Despite the recent power struggle and mass resignations at OpenAI, Microsoft is continuing to make progress in the field of AI. The research arm of the company has recently unveiled Orca 2, a pair of small language models that have surpassed larger models in terms of performance on complex reasoning tasks.
Enhanced Reasoning Abilities
The Orca 2 models, available in sizes with 7 billion and 13 billion parameters, have demonstrated strong reasoning abilities in zero-shot settings. These smaller models have either matched or outperformed language models that are five to ten times larger, including Meta’s Llama-2 Chat-70B.

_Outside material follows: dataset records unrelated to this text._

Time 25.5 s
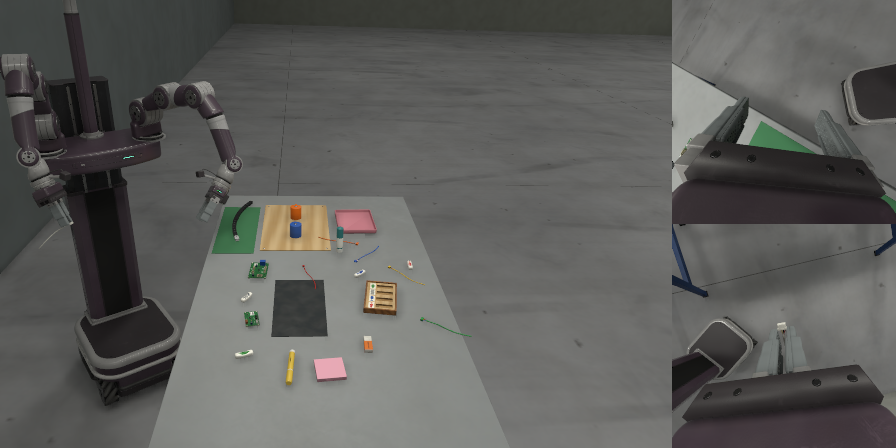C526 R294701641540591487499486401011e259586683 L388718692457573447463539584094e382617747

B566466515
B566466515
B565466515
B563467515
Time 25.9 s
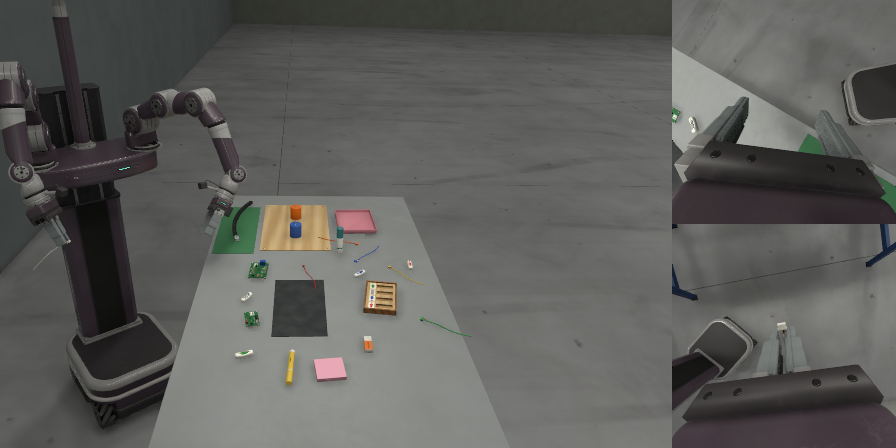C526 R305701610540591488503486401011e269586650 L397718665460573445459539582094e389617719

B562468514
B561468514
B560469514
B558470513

This achievement builds on the previous work done with the 13B Orca model, which imitated step-by-step reasoning traces of larger models. The improved training signals and methods used with Orca 2 have empowered these smaller models to achieve enhanced reasoning abilities, typically found only in much larger language models.

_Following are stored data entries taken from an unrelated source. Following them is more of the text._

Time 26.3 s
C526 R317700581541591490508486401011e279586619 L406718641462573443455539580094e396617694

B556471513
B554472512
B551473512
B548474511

“With Orca 2, we continue to show that improved training signals and methods can empower smaller language models to achieve enhanced reasoning abilities, which are typically found only in much larger language models,” Microsoft researchers wrote in a joint blog post.
To further the development and evaluation of smaller models, Microsoft has open-sourced both the 7 billion and 13 billion parameter models. This allows for broader research and gives enterprises, particularly those with limited resources, a better option for addressing their targeted use cases without requiring significant computing power.
Addressing the Gap
While larger language models have impressed with their ability to reason and answer complex questions, their smaller counterparts have struggled in this area. Microsoft Research aimed to bridge this gap by fine-tuning Llama 2 base models on a highly-tailored synthetic dataset.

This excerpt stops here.